Профессор так упорно вглядывался в эту темноту, словно ожидал увидеть там что-то необыкновенное. Должно быть поэтому в какой-то момент ему показалось, что через сумрачный зал, быстро ступая, прошел человек в белом, со смиренно склоненной головой. Однако деревянного стука сабо профессор так и не услышал. Наверное, белая фигура лишь померещилась ему.
Напоследок послушница завела их в сувенирную лавку - комнату, где были выставлены на продажу поделки из соломы, куклы и открытки, изготовленные монахинями. На этом визит в монастырь закончился.
На осмотр того, что монастырь счел возможным показать своим посетителям, ушло от силы десять минут. Вот и все.
Предельно вежливо попрощавшись, оба визитера вышли из монастырских ворот. На лестнице по дороге вниз начали вполголоса злословить. Молодой преподаватель, уже несколько раз привозивший сюда своих знакомых, успел привыкнуть к здешним порядкам, но профессор чувствовал себя обманутым. Как если бы вместо обещанных разносолов его угостили всего лишь красивыми разговорами.
Раздосадованный, он несколько раз стукнул кулаком по кирпичному забору, тянувшемуся вдоль лестницы.
- Нет, ты видел этот рай на земле, а?!
Благовоспитанный ученик, как от него и ожидалось, с готовностью кивнул.
- Так вот что я тебе скажу. Все эти религии - все как одна - сплошной обман.
Именно в тот момент, когда они подошли к автомобилю, который, развернувшись в сторону Энска, поджидал их в тени на обочине, профессор вдруг заметил одну очень странную вещь и похлопал ученика по плечу. Ученик посмотрел туда, куда указывал ему учитель, и глаза его округлились от удивления.
Вверх по утопающему в ландышах холму ехал велосипед. На велосипеде сидел небольшой пухлый мужичок в толстовке. Сбоку к велосипеду была приторочена длинная лестница. Лестница неслась над полем ландышей, сбивая белые головки цветков и пригибая стебли к земле. Лестница и мужичок были настолько несоразмерны, что казалось, будто вся конструкция движется исключительно за счет лестницы, которая стремительно летит в гору и тащит за собой велосипед с маленьким седоком.

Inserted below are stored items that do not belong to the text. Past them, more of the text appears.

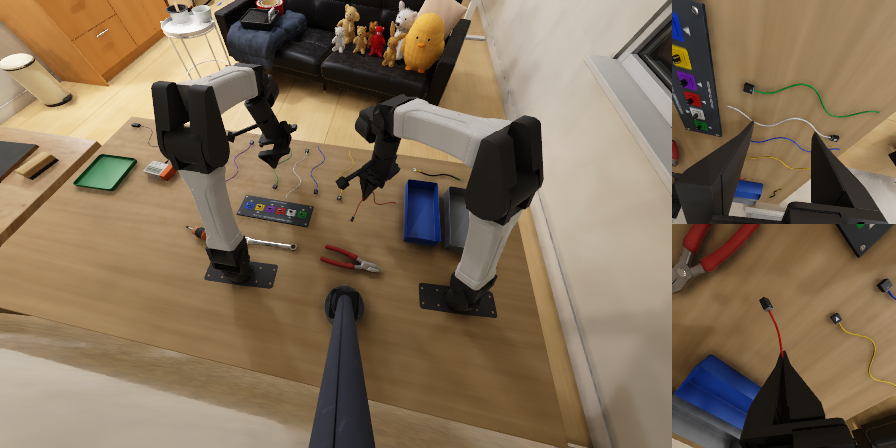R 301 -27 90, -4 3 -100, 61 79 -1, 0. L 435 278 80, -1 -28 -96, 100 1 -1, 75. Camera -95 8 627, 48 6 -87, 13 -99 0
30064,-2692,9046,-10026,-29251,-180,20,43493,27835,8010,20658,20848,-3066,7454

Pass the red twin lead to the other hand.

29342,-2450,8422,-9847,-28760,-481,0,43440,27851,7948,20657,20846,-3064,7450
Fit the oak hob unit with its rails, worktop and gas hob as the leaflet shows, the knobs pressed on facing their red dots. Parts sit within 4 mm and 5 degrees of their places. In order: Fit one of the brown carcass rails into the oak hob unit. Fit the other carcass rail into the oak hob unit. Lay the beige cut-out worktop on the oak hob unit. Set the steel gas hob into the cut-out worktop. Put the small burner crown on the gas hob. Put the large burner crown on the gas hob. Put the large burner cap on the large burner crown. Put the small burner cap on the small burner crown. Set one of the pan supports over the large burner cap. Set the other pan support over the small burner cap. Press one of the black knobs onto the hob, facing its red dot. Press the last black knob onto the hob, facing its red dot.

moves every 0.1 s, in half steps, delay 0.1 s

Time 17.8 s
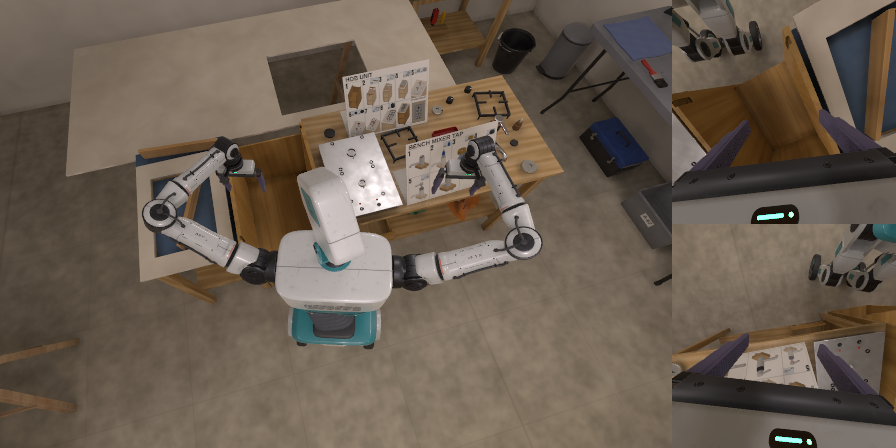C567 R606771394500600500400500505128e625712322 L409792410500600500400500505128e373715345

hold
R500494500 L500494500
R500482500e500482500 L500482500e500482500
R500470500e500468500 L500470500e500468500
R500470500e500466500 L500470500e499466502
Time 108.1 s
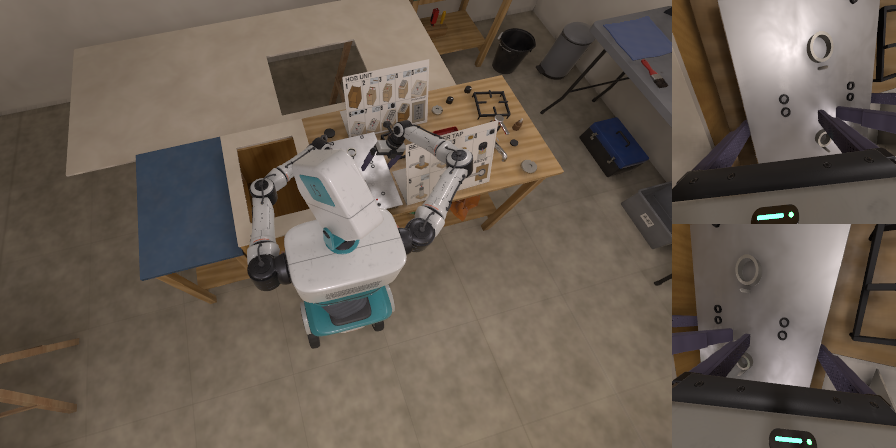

Велосипед, похоже, двигался в их сторону, и профессор и ученик, решив пока не садиться в автомобиль, стояли на обочине и с любопытством следили за приближающимся двухколесным.
Наконец лестница, велосипед и мужичок добрались до автомобиля. Конструкция остановилась. Трудно сказать, сколько лет было этому лысеющему мужичку с обвисшими щеками. Он запыхался и тяжело дышал, приоткрыв рот, отчего становились видны его вкривь и вкось растущие зубы. Но лоснящееся лицо было здорового розового цвета. Дядька взглянул на них своими каплевидными глазами и быстро носовым платком утер пот с лица - будто наспех протер огромный розовый лепесток.
- Господа хорошие, - обратился он к профессору и его спутнику.
- Чего тебе? - выкатив глаза из-под век, отозвался профессор.
- Должен сказать, что вам очень повезло. Я тут кое-что придумал и как раз сегодня открываю дело. А вы, получается, мои первые клиенты.
- Ты что же, будешь втюхивать нам эту лестницу?